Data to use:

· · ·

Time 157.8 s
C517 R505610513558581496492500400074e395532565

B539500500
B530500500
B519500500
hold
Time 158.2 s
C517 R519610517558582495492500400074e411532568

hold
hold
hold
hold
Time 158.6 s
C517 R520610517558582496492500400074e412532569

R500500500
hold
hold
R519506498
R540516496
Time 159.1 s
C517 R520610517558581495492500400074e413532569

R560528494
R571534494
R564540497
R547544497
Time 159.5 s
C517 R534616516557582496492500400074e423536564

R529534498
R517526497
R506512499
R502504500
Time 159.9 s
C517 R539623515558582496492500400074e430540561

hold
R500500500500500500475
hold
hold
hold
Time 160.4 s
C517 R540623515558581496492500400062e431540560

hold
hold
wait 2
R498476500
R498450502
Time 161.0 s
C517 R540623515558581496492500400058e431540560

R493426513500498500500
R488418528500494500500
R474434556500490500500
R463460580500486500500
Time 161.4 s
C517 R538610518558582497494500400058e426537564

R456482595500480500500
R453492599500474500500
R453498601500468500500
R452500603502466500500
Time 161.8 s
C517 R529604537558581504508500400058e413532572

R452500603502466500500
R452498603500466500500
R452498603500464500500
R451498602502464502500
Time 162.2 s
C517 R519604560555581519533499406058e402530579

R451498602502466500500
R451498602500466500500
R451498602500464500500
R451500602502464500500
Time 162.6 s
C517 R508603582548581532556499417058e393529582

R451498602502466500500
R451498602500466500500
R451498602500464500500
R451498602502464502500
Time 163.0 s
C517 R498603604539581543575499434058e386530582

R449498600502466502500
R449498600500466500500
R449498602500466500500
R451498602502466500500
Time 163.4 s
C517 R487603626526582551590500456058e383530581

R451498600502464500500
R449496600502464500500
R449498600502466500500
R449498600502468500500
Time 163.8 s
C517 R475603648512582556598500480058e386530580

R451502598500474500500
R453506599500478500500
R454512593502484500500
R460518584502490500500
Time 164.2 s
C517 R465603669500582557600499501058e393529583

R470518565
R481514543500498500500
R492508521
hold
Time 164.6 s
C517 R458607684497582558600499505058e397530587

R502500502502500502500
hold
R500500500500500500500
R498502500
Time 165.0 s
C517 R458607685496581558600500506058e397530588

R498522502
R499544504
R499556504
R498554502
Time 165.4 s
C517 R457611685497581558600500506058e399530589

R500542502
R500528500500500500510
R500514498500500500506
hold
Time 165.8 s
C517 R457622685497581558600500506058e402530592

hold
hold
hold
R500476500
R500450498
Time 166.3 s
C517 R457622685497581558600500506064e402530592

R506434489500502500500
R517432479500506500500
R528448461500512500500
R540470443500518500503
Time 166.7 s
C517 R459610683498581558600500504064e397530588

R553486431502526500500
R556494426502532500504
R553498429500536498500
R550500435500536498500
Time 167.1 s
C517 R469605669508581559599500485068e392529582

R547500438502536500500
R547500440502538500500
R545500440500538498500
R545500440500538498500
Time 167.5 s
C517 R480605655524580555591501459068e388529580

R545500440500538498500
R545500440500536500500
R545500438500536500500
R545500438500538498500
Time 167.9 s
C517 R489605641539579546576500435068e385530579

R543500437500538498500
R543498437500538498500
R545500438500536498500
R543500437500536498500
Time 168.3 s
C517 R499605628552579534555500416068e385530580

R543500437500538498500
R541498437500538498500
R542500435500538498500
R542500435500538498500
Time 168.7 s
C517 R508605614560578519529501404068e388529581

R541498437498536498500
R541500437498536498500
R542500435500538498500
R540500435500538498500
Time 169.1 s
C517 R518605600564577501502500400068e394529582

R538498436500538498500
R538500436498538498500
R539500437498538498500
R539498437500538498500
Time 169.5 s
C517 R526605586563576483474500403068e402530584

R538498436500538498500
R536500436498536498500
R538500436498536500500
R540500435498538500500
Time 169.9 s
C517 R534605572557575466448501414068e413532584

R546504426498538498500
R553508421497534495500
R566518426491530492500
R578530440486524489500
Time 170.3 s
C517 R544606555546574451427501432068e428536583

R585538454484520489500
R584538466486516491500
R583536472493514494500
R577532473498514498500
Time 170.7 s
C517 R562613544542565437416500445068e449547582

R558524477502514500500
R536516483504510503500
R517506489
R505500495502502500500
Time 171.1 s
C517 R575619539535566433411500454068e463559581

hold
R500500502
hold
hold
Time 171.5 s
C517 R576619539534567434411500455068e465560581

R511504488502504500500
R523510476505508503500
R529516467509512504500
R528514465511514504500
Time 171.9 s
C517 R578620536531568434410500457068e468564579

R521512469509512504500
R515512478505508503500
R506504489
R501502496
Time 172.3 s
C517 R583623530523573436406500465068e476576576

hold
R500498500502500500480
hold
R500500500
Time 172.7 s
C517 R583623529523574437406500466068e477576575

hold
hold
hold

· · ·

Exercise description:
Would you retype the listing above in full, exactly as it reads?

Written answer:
Time 157.8 s
C517 R505610513558581496492500400074e395532565

B539500500
B530500500
B519500500
hold
Time 158.2 s
C517 R519610517558582495492500400074e411532568

hold
hold
hold
hold
Time 158.6 s
C517 R520610517558582496492500400074e412532569

R500500500
hold
hold
R519506498
R540516496
Time 159.1 s
C517 R520610517558581495492500400074e413532569

R560528494
R571534494
R564540497
R547544497
Time 159.5 s
C517 R534616516557582496492500400074e423536564

R529534498
R517526497
R506512499
R502504500
Time 159.9 s
C517 R539623515558582496492500400074e430540561

hold
R500500500500500500475
hold
hold
hold
Time 160.4 s
C517 R540623515558581496492500400062e431540560

hold
hold
wait 2
R498476500
R498450502
Time 161.0 s
C517 R540623515558581496492500400058e431540560

R493426513500498500500
R488418528500494500500
R474434556500490500500
R463460580500486500500
Time 161.4 s
C517 R538610518558582497494500400058e426537564

R456482595500480500500
R453492599500474500500
R453498601500468500500
R452500603502466500500
Time 161.8 s
C517 R529604537558581504508500400058e413532572

R452500603502466500500
R452498603500466500500
R452498603500464500500
R451498602502464502500
Time 162.2 s
C517 R519604560555581519533499406058e402530579

R451498602502466500500
R451498602500466500500
R451498602500464500500
R451500602502464500500
Time 162.6 s
C517 R508603582548581532556499417058e393529582

R451498602502466500500
R451498602500466500500
R451498602500464500500
R451498602502464502500
Time 163.0 s
C517 R498603604539581543575499434058e386530582

R449498600502466502500
R449498600500466500500
R449498602500466500500
R451498602502466500500
Time 163.4 s
C517 R487603626526582551590500456058e383530581

R451498600502464500500
R449496600502464500500
R449498600502466500500
R449498600502468500500
Time 163.8 s
C517 R475603648512582556598500480058e386530580

R451502598500474500500
R453506599500478500500
R454512593502484500500
R460518584502490500500
Time 164.2 s
C517 R465603669500582557600499501058e393529583

R470518565
R481514543500498500500
R492508521
hold
Time 164.6 s
C517 R458607684497582558600499505058e397530587

R502500502502500502500
hold
R500500500500500500500
R498502500
Time 165.0 s
C517 R458607685496581558600500506058e397530588

R498522502
R499544504
R499556504
R498554502
Time 165.4 s
C517 R457611685497581558600500506058e399530589

R500542502
R500528500500500500510
R500514498500500500506
hold
Time 165.8 s
C517 R457622685497581558600500506058e402530592

hold
hold
hold
R500476500
R500450498
Time 166.3 s
C517 R457622685497581558600500506064e402530592

R506434489500502500500
R517432479500506500500
R528448461500512500500
R540470443500518500503
Time 166.7 s
C517 R459610683498581558600500504064e397530588

R553486431502526500500
R556494426502532500504
R553498429500536498500
R550500435500536498500
Time 167.1 s
C517 R469605669508581559599500485068e392529582

R547500438502536500500
R547500440502538500500
R545500440500538498500
R545500440500538498500
Time 167.5 s
C517 R480605655524580555591501459068e388529580

R545500440500538498500
R545500440500536500500
R545500438500536500500
R545500438500538498500
Time 167.9 s
C517 R489605641539579546576500435068e385530579

R543500437500538498500
R543498437500538498500
R545500438500536498500
R543500437500536498500
Time 168.3 s
C517 R499605628552579534555500416068e385530580

R543500437500538498500
R541498437500538498500
R542500435500538498500
R542500435500538498500
Time 168.7 s
C517 R508605614560578519529501404068e388529581

R541498437498536498500
R541500437498536498500
R542500435500538498500
R540500435500538498500
Time 169.1 s
C517 R518605600564577501502500400068e394529582

R538498436500538498500
R538500436498538498500
R539500437498538498500
R539498437500538498500
Time 169.5 s
C517 R526605586563576483474500403068e402530584

R538498436500538498500
R536500436498536498500
R538500436498536500500
R540500435498538500500
Time 169.9 s
C517 R534605572557575466448501414068e413532584

R546504426498538498500
R553508421497534495500
R566518426491530492500
R578530440486524489500
Time 170.3 s
C517 R544606555546574451427501432068e428536583

R585538454484520489500
R584538466486516491500
R583536472493514494500
R577532473498514498500
Time 170.7 s
C517 R562613544542565437416500445068e449547582

R558524477502514500500
R536516483504510503500
R517506489
R505500495502502500500
Time 171.1 s
C517 R575619539535566433411500454068e463559581

hold
R500500502
hold
hold
Time 171.5 s
C517 R576619539534567434411500455068e465560581

R511504488502504500500
R523510476505508503500
R529516467509512504500
R528514465511514504500
Time 171.9 s
C517 R578620536531568434410500457068e468564579

R521512469509512504500
R515512478505508503500
R506504489
R501502496
Time 172.3 s
C517 R583623530523573436406500465068e476576576

hold
R500498500502500500480
hold
R500500500
Time 172.7 s
C517 R583623529523574437406500466068e477576575

hold
hold
hold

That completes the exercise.